I was what they call a “natural reader” – someone who learns to read without being taught. Someone who just picks it up out of the air. And for me, reading was like breathing. It kept me going, kept me alive. Reading was part and parcel of my identity. I was never without a book within reach. I read while eating, walking down the hall, going to sleep, riding in a car.
Throughout my undiagnosed childhood years, reading was a way for me and my brain to play nicely together. If I was depressed, I could lose myself in escapist fantasy. If I was hypomanic, I could soar on adventures. And during the in-between times, I had access to unlimited worlds – places, people, situations, ideas, conversations – both familiar and strangely new. Reading was my joy and my solace.
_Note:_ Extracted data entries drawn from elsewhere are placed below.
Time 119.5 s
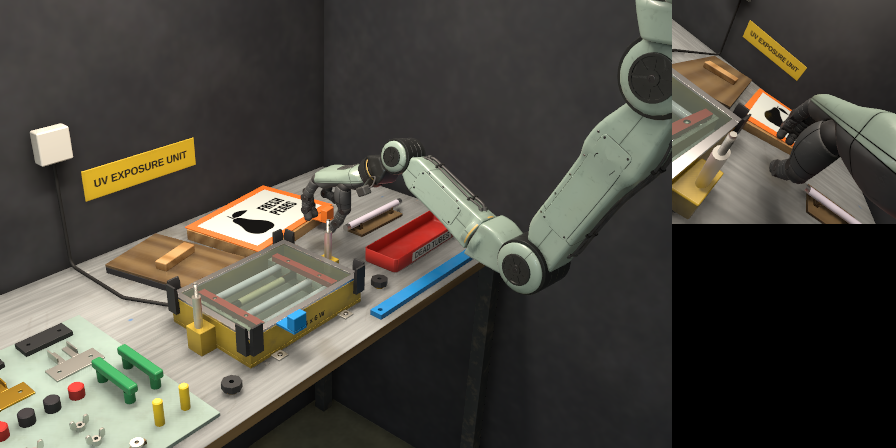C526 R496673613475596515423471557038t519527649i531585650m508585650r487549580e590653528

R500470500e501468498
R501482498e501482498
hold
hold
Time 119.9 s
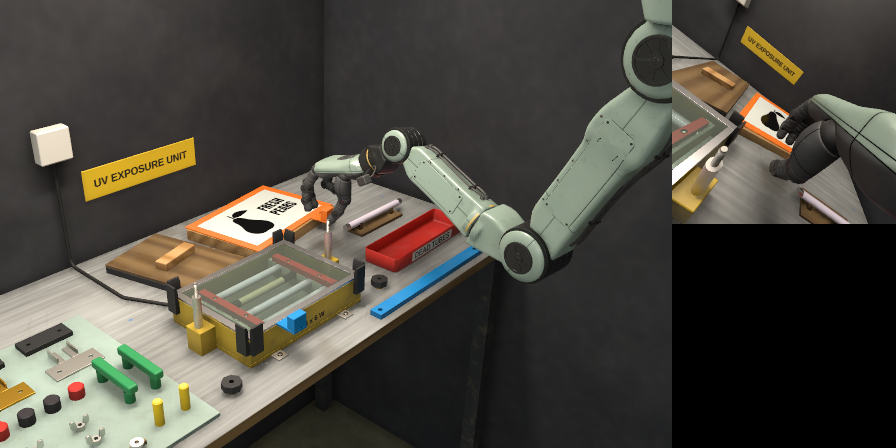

For many years, reading was therapeutic. I could not only lose myself and escape the unpleasantness of my disorder for a time, I could learn more about depression and bipolar disorder, compare my experiences with those of others who struggled with mental illness, discover how medicine and law and psychology and sociology could shine a light on my experiences. I could even (God help me!) read self-help books, which were popular at the time, and learn all sorts of theories and techniques that didn’t improve what was wrong with me.
Books and words were my life. I got degrees in English language and literature. I read for work and for fun. I edited magazines, wrote articles and (occasionally) children’s stories, worked on textbooks.
Then my brain broke and reading went away.
I had a major depressive episode, which lasted literally years, and during that time I found it nearly impossible to read.
Why? My old companions, depression and hypomania.
Depression made me dull. I didn’t care about anything and found no happiness even in the books that had always been my refuge. I remember picking up a book that I more than loved and had returned to dozens of times, that had shaped my life in many ways, thinking that the familiar words would touch something still buried inside me. But this time there was no magic. Not even interest. The words were flat and dull, mere ink on the page. Reading – engaging with an author’s ideas, imagining characters, following plots and dialogue, discovering facts – was beyond me.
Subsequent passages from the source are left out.